Input: Image + OCR text + BDA result (optional) + PDF text (PDF only)
  ↓
[Step 1] Orientation check → rotate_image if needed
  ↓
[Step 2] Document overview → analyze_image("What type of document is this?")
  ↓
[Step 3] Text extraction → analyze_image("Extract all text content")
  ↓
[Step 4] Tables/charts → analyze_image("Analyze tables and charts")
  ↓
[Step 5] Details → analyze_image("Extract technical specs and dimensions")
  ↓
Final synthesis → Consolidate all tool responses into structured analysis

Video/Audio Analysis

Models Used

Model	Purpose
Claude Sonnet 4.6	ReAct agent (reasoning + tool call decisions)
TwelveLabs Pegasus 1.2	Video analysis tool (analyzes video directly internally)

Available Tools

analyze_video

Analyzes video segments by asking specific questions. The TwelveLabs Pegasus 1.2 model directly watches and analyzes videos from S3.

@tool
def analyze_video(question: str) -> str:
    """Analyze the video segment with a specific question.

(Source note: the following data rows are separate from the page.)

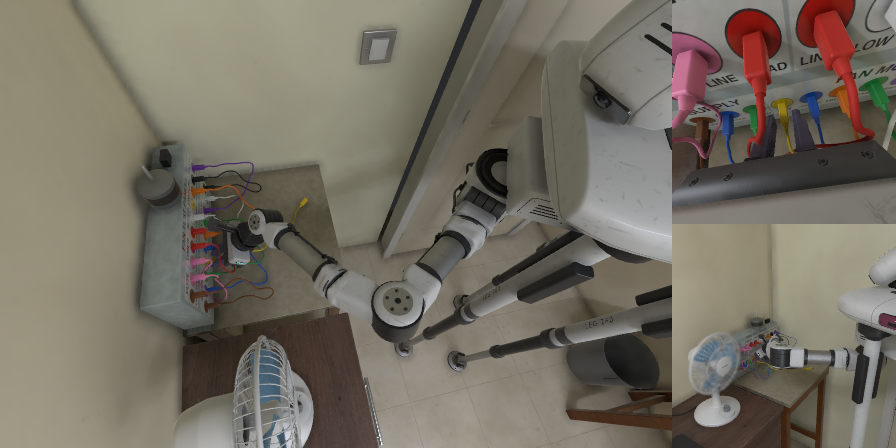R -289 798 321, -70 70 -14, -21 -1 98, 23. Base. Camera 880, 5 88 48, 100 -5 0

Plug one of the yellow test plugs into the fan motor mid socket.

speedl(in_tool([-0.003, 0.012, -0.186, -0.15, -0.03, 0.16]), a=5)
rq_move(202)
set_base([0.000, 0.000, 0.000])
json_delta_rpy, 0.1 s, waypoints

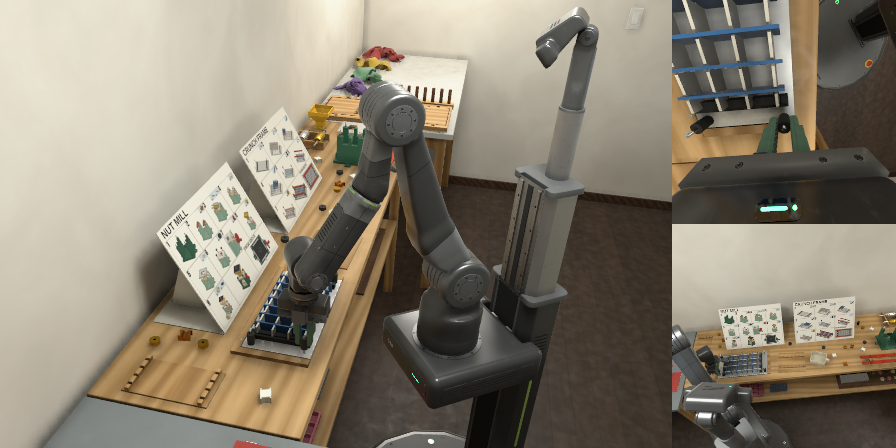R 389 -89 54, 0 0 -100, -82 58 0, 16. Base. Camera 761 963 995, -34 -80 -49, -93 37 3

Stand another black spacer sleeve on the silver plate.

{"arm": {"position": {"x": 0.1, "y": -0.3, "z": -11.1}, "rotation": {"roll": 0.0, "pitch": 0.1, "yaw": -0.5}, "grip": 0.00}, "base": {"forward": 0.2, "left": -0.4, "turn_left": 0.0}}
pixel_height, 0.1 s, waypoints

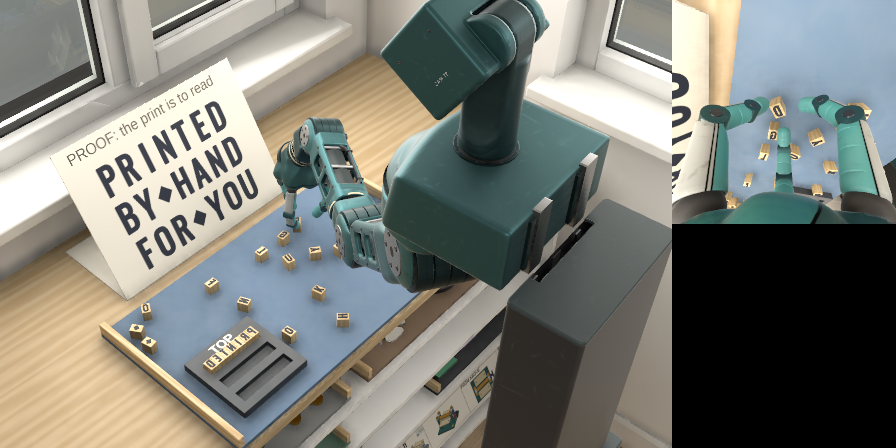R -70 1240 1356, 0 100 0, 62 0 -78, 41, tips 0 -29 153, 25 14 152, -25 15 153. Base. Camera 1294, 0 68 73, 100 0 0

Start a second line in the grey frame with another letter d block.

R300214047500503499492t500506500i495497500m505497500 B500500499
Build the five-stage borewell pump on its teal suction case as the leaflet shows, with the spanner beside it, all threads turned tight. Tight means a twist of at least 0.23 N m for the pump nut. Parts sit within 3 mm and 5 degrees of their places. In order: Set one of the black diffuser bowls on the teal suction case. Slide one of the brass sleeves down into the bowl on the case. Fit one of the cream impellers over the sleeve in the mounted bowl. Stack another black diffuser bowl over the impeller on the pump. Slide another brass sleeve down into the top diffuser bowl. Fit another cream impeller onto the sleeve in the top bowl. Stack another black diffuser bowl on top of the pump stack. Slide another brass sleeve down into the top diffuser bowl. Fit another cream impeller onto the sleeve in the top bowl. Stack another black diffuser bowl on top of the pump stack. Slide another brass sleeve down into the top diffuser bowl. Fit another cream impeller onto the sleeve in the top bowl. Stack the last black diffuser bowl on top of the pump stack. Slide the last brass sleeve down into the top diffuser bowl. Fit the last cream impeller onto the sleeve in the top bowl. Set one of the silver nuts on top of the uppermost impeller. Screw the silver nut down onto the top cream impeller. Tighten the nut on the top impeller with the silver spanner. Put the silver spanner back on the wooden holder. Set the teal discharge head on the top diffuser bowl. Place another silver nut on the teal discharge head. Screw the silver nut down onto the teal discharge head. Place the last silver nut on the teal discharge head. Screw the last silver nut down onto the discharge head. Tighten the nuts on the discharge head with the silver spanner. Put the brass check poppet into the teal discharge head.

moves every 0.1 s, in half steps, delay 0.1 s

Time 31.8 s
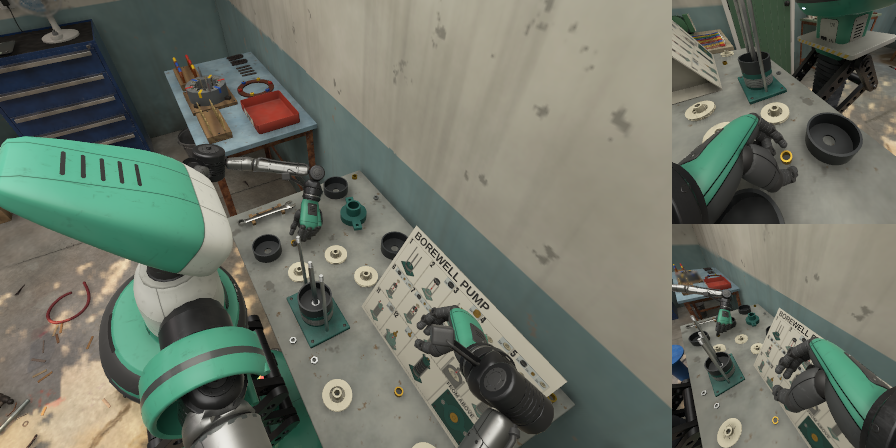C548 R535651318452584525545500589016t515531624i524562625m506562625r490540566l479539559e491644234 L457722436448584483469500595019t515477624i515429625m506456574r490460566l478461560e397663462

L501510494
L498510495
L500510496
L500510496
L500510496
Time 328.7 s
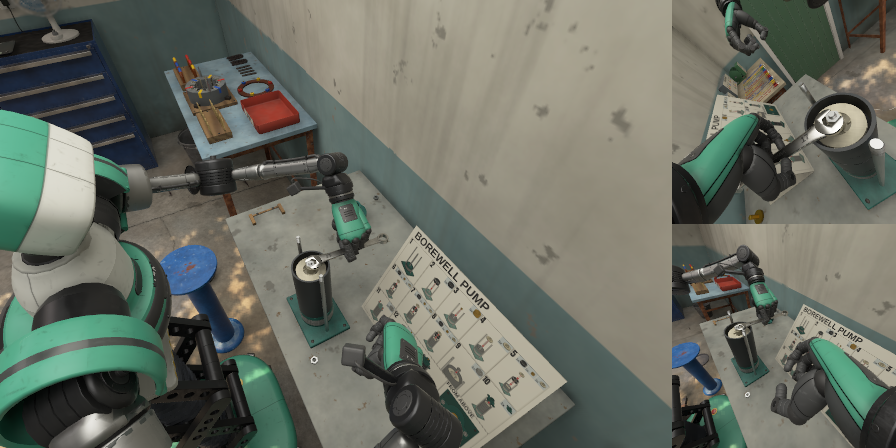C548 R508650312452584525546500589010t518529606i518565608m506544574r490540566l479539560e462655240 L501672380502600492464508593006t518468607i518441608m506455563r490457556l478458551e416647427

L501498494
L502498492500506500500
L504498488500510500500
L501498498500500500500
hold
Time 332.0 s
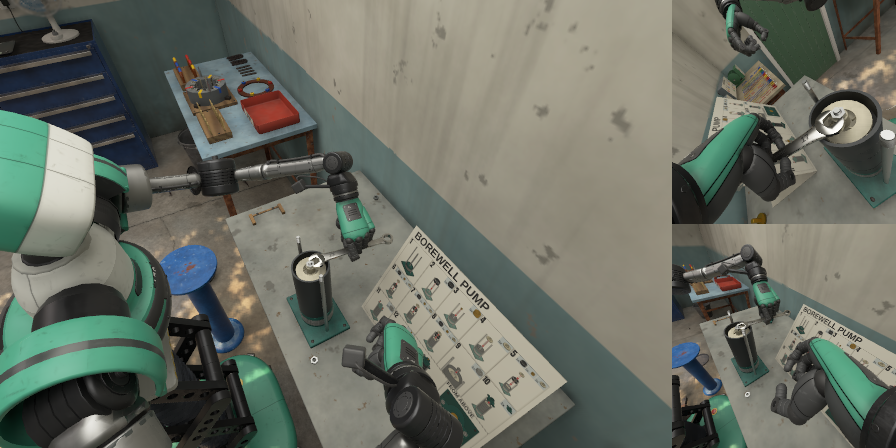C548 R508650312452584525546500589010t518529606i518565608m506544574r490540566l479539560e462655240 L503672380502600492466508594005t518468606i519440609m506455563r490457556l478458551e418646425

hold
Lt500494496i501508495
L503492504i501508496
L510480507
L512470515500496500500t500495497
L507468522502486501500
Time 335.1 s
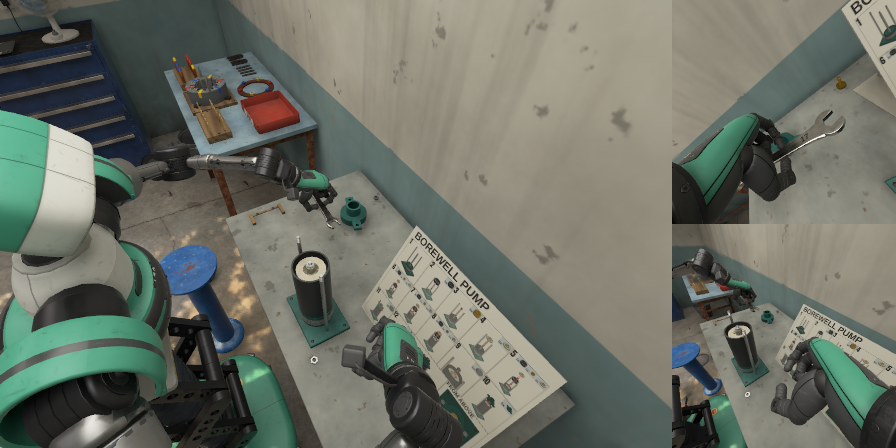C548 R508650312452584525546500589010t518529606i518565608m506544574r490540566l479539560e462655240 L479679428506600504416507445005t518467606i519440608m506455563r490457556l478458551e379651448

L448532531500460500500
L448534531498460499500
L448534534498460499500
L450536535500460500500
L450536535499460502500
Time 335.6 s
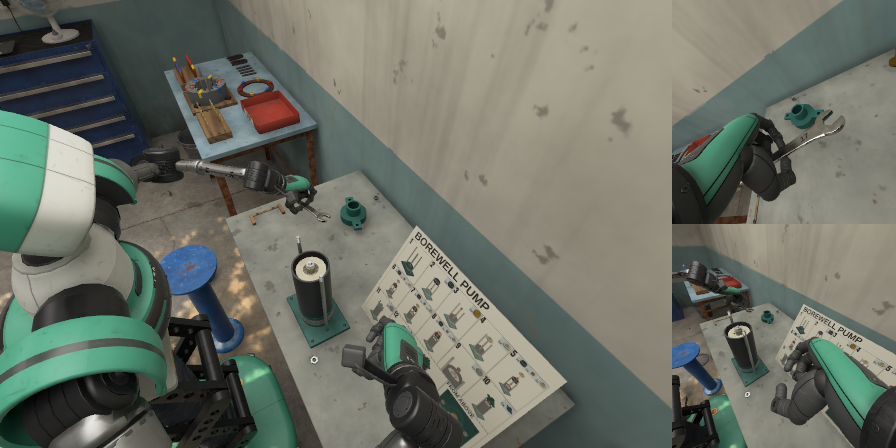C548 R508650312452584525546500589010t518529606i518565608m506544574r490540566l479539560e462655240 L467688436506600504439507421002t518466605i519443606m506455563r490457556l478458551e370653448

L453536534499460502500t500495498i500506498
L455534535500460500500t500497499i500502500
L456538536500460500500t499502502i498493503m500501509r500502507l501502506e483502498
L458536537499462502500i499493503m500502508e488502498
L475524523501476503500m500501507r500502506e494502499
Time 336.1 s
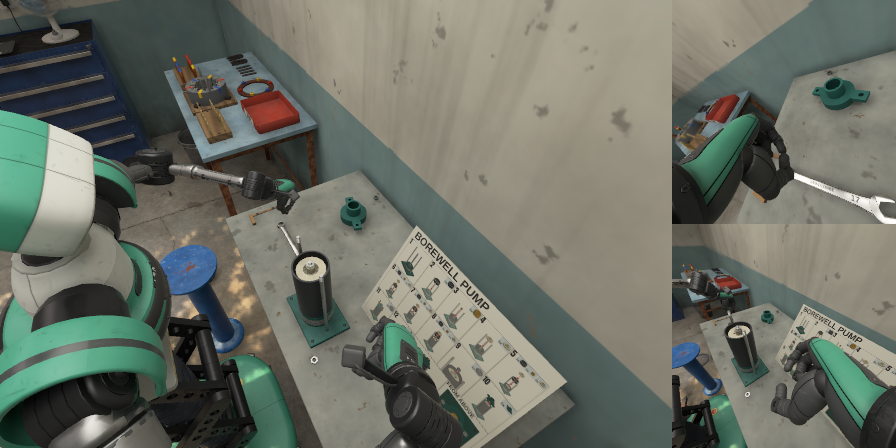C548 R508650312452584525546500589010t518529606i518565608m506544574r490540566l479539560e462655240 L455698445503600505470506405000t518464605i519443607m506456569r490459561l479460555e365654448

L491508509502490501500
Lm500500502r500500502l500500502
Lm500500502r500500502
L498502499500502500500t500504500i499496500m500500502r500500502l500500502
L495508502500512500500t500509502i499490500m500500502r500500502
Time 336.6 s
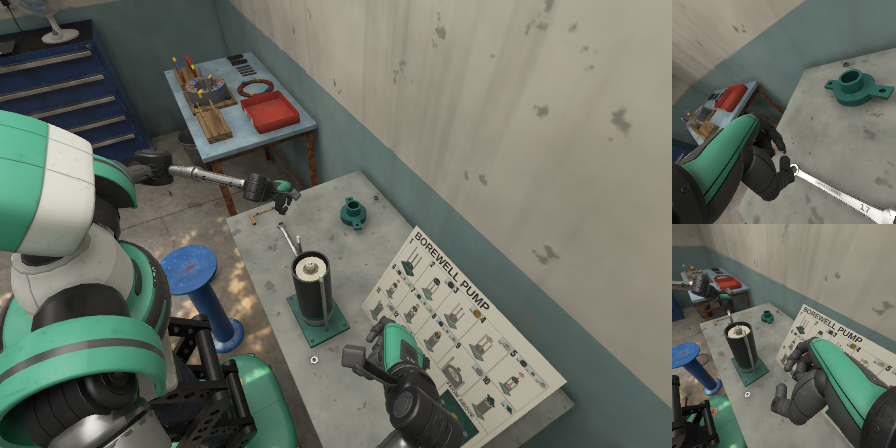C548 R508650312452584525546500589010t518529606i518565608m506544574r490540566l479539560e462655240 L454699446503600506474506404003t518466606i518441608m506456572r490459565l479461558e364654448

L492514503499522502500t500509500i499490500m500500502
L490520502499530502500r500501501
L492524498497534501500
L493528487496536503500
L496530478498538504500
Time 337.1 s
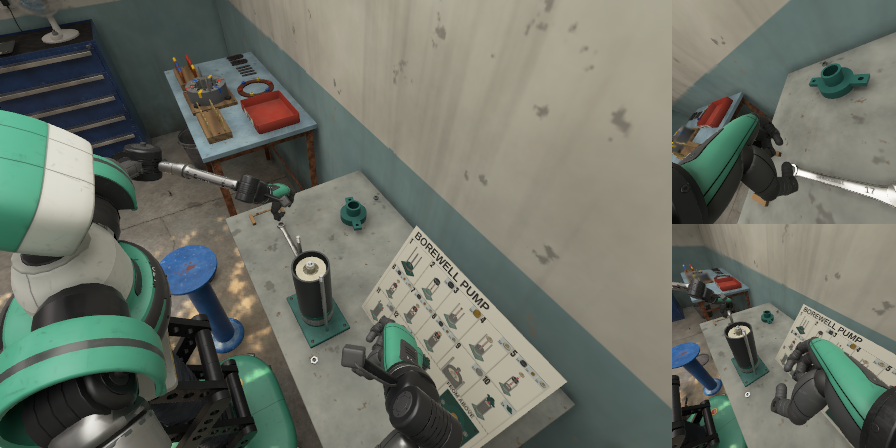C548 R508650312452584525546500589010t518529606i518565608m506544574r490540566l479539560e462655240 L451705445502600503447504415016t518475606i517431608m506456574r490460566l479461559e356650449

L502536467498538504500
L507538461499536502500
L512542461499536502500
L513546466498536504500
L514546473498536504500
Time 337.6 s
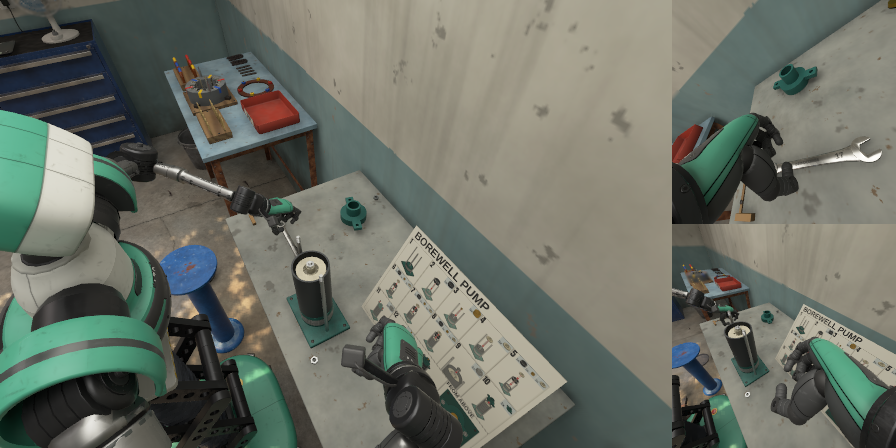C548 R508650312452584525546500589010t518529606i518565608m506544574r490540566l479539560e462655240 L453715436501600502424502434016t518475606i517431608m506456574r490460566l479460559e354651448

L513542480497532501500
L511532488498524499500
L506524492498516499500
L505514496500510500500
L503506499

    Ask targeted questions about visual content, actions, scenes,
    objects, people, text overlays, or any other details you need to understand.
    """

Example questions:

“What actions are being performed in this video?”
“Describe the main objects and people on screen”
“Read any text displayed on screen”
“What are the key events in this segment?”

Pegasus Model Invocation

{
    "inputPrompt": "What actions are being performed in this video segment?",
    "mediaSource": {
        "s3Location": {
            "uri": "s3://bucket/projects/p1/documents/d1/video.mp4",
            "bucketOwner": "123456789012"
        }
    }
}

Pegasus analyzes video files directly from S3. Segments are split based on chapter information (timecodes) extracted by BDA.

Analysis Process

Input: Video URI + Transcribe result + BDA chapter summary (optional) + timecodes
  ↓
[Step 1] Content overview → analyze_video("Describe the main content")
  ↓
[Step 2] Visual elements → analyze_video("What actions and objects are visible?")
  ↓
[Step 3] Audio content → analyze_video("Summarize the spoken content")
  ↓
[Step 4] Key events → analyze_video("What are the key events?")
  ↓
Final synthesis → Combine Transcribe + Pegasus responses into timeline-based analysis

Document vs Video Comparison

Aspect	Documents/Images	Videos/Audio
Segment Type	`PAGE`	`CHAPTER`, `VIDEO`, `AUDIO`
Input Data	Image URI	Video URI + timecodes
Preprocessing Data	OCR + BDA (optional) + PDF text	Transcribe + BDA (optional)
Agent Model	Claude Sonnet 4.6	Claude Sonnet 4.6
Analysis Tool Model	Claude Sonnet 4.6 (Vision)	TwelveLabs Pegasus 1.2
Tools	`analyze_image`, `rotate_image`	`analyze_video`
Analysis Focus	Text, tables, diagrams, layout	Actions, scenes, speech, visual events

Document Summarizer

After all segment analyses are complete, the Document Summarizer generates an overall document summary.

Item	Value
Model	Claude Haiku 4.5 (`claude-4-5-haiku`)
Input	All segment AI analysis results (max 50,000 chars)
Output	Structured document summary

Summary structure:
  1. Document overview (1-2 sentences)
  2. Key findings (3-5 items)
  3. Important data points
  4. Conclusion

Why Claude Haiku: Deep analysis is already completed by the Segment Analyzer, so a fast and cost-effective model is sufficient for the summarization step.

Analysis Result Storage

Each tool call result is stored sequentially in the ai_analysis array.

{
  "ai_analysis": [
    {
      "analysis_query": "What is the type and structure of this document?",
      "content": "This is a technical specification document..."
    },
    {
      "analysis_query": "Extract the table data",
      "content": "The table contains the following items..."
    }
  ]
}

After analysis completes, the Analysis Finalizer generates content_combined (all analysis results merged) and sends it to LanceDB Writer via SQS. LanceDB Writer performs vector embedding with Nova Embed and stores it in LanceDB.

Multi-language Support

The Segment Analyzer generates analysis results in the project’s configured language. Supports Korean, English, Japanese, and Chinese.

Reanalysis

Previously analyzed segments can be reanalyzed with custom instructions. During reanalysis, user-specified instructions are applied instead of the project default prompt.